Sunday, January 6, 2013

January 6-31

Sunday:  P90 cardio (35 min).  I'm skipping the 5 minutes abs, because even if it is only 5 minutes, these are very hard on the lower back.  I plan to do a 30 minute ab routine once a week instead that is either on the exercise ball or a yoga ab routine. 

various walks, but no specific exercise through the week--long days, seeing my dad, not feeling well
Friday: 30 min run (with two 2-min walks) 5-7 min walk either side.  Cramps in left thigh that were quite painful!  Not sure why--never had that before.
Saturday:  another spring-like day (run same as yesterday--felt better though)
Monday:  cardio yoga 1/2 hr
Tuesday:  run (like Saturday, but faster since it was in the low 20s!)
Wed-Th--nada Dad admitted to hospice on Thursday--long day
Friday:  run
Saturday:  1/2 hr Pilates plus 45 min brisk hike at Farbach Nature Center
Sunday MLK day; 2d inauguration day for Obama:  1/2 hr balance ball upper body
Monday--oh well . . . . .


New Year

January 2013--two years from the beginning of this journey.  At that point I was at 174.  I am, today, at 149--25 pounds lighter, but, more importantly, more fit and strong.  My knees don't hurt (as they were before), my clothes fit very differently than they have in as long as I can remember (I think due to not only the regularity of the exercise, but the increase in running--those glut muscles have really gotten a work out), and I am hoping when I finally get my cholesterol tested, that I'll find out my numbers are better there, as well.
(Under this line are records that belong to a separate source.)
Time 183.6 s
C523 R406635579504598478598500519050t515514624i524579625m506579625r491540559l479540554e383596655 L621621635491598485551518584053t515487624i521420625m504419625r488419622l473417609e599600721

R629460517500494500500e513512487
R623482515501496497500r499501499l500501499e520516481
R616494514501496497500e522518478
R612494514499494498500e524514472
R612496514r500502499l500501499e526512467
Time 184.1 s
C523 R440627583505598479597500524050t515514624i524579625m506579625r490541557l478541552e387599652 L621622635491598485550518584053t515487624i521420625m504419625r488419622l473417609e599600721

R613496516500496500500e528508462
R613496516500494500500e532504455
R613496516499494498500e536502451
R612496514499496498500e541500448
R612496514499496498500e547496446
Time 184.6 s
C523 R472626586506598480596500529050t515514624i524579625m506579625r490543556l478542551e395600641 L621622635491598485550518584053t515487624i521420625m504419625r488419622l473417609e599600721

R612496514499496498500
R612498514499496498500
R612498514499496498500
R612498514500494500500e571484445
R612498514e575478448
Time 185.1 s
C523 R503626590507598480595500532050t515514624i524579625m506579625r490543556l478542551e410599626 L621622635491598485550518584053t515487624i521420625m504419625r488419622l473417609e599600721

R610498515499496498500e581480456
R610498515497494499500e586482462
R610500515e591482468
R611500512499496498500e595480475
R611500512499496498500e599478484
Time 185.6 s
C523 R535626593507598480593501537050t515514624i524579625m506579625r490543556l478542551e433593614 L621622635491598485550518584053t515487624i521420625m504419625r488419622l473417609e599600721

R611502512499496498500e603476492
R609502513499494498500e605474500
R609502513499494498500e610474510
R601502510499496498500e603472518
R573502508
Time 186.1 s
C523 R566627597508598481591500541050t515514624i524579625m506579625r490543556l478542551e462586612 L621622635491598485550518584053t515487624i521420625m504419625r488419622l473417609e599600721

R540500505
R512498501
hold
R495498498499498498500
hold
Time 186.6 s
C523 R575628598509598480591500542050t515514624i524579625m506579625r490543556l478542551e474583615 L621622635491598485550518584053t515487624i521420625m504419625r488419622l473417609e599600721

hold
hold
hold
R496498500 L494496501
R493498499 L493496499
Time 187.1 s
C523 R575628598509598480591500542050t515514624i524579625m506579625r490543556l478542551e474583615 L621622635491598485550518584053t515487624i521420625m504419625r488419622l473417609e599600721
I still struggle with motivation at times, but it's less so and I have to credit this blog (as if this blog is doing something on its own!).  Correction:  I have to credit my (almost) daily habit of logging in which gives me an accountability that I needed to have.  I find it inspiring to look back--it's amazing how easy it is to forget or discount past hurdles and accomplishments.  One major hurdle jumped was getting past running only 2-3 miles at a time.  I have now run up to 7 miles at a time--and maybe even longer.  The half-marathon training schedule I was on was modified for shooting for a 10K instead when I realized that made more sense.  I'd like to complete another 10K before going for a half marathon.  This gives me a goal to work toward that I'm finding useful to inspire continued exercise and fitness.

Keeping this blog also helps me to see what I did when I ran into plateaus.  When I got the flu recently, I was feeling--what seemed to me counter-intuitively--bloated and over-weight.  Son #2 reminded me that when the body is sick, it hangs on to fluids more.  A three day semi-fast--getting rid of all those bad habits, including too much starch, caffeine, alcohol, sugars, etc.--and staying super hydrated, really helped. 

I know enough that when my interest starts getting really low I have to try something new.  The something new these days has been Tony Horton who makes me laugh, and the 25-35 minute workouts, while tough, are doable because they are short.  Mixing in other routines and being willing to not be rigid in anything--exercise, eating, when I wake up (I've been getting up earlier than I "want" to, but that's okay)--seems a good approach.  I'm getting to know my body better and better and trusting my instincts. 

As far as instincts are concerned, another something new is a new yoga place that I will try to return to for not only their yoga, but also their reflection workshops.  I think I could use a little consideration of my needs, wants, goals, and behaviors.  Why don't I rely on my instinct or move ahead on my desires?  Why do I over-think, delay, and avoid?  These are useful to understand for fitness and to live a better life in general.